A comparison with other glaciers in the region indicated that the mass balance sensitivity to $T_{air}$ for the Sutri Dhaka Glacier is significantly lower than that of the Chhota Shigri glacier (−0.52 m w.e. a⁻¹°C⁻¹) (Azam et al., 2014a) and is closer to that Stok glacier in Ladakh region (−0.32 m w.e. a⁻¹°C⁻¹) (Soheb et al., 2020). Similarly, mass balance sensitivity of precipitation was consistent with Stok Glacier (0.12 m w.e. a⁻¹ (10%)⁻¹) (Soheb et al., 2020). The mass balance sensitivity for relative humidity, $S_{in}$ and wind speed change for the Sutri Dhaka Glacier was −0.10 m w.e. a⁻¹ (10%)⁻¹, −0.09 m w.e. a⁻¹ (50 Wm⁻²)⁻¹, and -0.005 m w.e. a⁻¹ (m s⁻¹)⁻¹, respectively. This is similar to Urumqi River Glacier No.1 in the Tien Shan, where a change in relative humidity by ±10%, reduced the glacier mass balance by 9% and increased by 8%, whereas a change in $S_{in}$ by ±50 Wm^-2 decreased the glacier mass balance by 10% and increased by 8% (Che et al., 2019).

The temperature variability not only controls that of the melt but also influences the partitioning of the precipitation into snow or rain. The latter process has a potentially strong impact on the energy balance due to an associated albedo feedback. Following Cullen and Conway (2015), we investigated the role of the snow-to-rain partitioning on the mass balance of the Sutri Dhaka Glacier by considering the frequency distribution of daily mean $T_{air}$ on the days with non-zero precipitation. The distribution of $T_{air}$ during periods of precipitation resulted in a bimodal distribution (Figure 10). There was a broad peak in the range −21°C to −5°C, which suggests that 60% of the precipitation events occurred on winter days with temperatures less than −5°C. In contrast, the summer peak is associated with ISM (−3 to 5°C). Due to these differences, the snow-to-rain ratio is only weakly dependent on the temperature on the Sutri Dhaka Glacier with a 4% decline in snowfall for a 1°C rise in $T_{air}$ . Consequently, the $T_{air}$ sensitivity of mass balance on the Sutri Dhaka Glacier is about ∼6 times smaller than that on the Halji Glacier in the central Himalaya (−1.43 m w.e. a⁻¹°C⁻¹) (Arndt et al., 2021). Therefore, if all other factors remain the same, western Himalayan glaciers such as the Sutri Dhaka Glacier are likely to have a weaker mass balance response to temperature variability, and change than their central and eastern Himalayan counterparts (Fujita, 2008; Kumar et al., 2019). However, because our study consists of only two years of data, its representativeness for understanding future changes requires extended observations and additional analysis.

FIGURE 10

FIGURE 10. Distribution of air temperature ( $T_{air}$ ) when total precipitation was >0 on the Sutri Dhaka Glacier (site Abc).
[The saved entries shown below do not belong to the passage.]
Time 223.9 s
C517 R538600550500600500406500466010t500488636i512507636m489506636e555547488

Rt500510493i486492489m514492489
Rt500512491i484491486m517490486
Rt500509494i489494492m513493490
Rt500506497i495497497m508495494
5.2 Implications and future perspectives

The current approach employing a well-constrained energy balance model demonstrates its ability to realistically simulate the distributed surface energy and mass balance of the Sutri Dhaka Glacier in the western Himalaya. Given that the model output corresponded well with the field measurements for two contrasting meteorological years, it supports the robustness of the model for its extended application for other Himalayan glaciers. Recent studies showed that most of the glaciers in the Hindu Kush Himalaya region are losing volume and mass due to increasing temperature caused by climate change (Immerzeel et al., 2010; Kraaijenbrink et al., 2017; Hock et al., 2019). Our study revealed that the glaciers in the Chandra basin of western Himalaya are highly sensitive to variations in precipitation and $T_{air}$ , compared to other meteorological variables (Table 6). However, the sensitivity of Sutri Dhaka Glacier mass balance for precipitation partitioning (snow-to-rain) to changes in $T_{air}$ is low because the majority of precipitation occurs as snowfall during the cold winters. Several areas in the Hindu Kush Himalayan region have exhibited declining trends in snowfall in recent decades and future projections using multi-model ensembles also suggest a significant decrease in snowfall in several regions in the future in the Himalaya (Lutz et al., 2014; Sabin et al., 2020; Azam et al., 2021). Future projection studies also indicate that increasing temperature and decreasing solid precipitation will result in increased liquid precipitation, and extreme rainfall events may become more frequent and intense during the ablation seasons in the Hindu Kush Himalayan region (Lutz et al., 2014; Panday et al., 2015; Sanjay et al., 2017; Hock et al., 2019). An increase in liquid precipitation during the ablation season would result in increased total annual runoff that would enhance the glacier ice melt, favoring glacier mass loss and retreat (Bookhagen and Burbank, 2010; Lutz et al., 2014; Krishnan et al., 2019; Tawde et al., 2019; Azam et al., 2021). Although our study suggests that the Sutri Dhaka Glacier currently receives most of its precipitation during the cold winters, any future change in ISM and WD in a changing climate scenario can adversely impact the precipitation amount/phase and glacier mass balance in the region.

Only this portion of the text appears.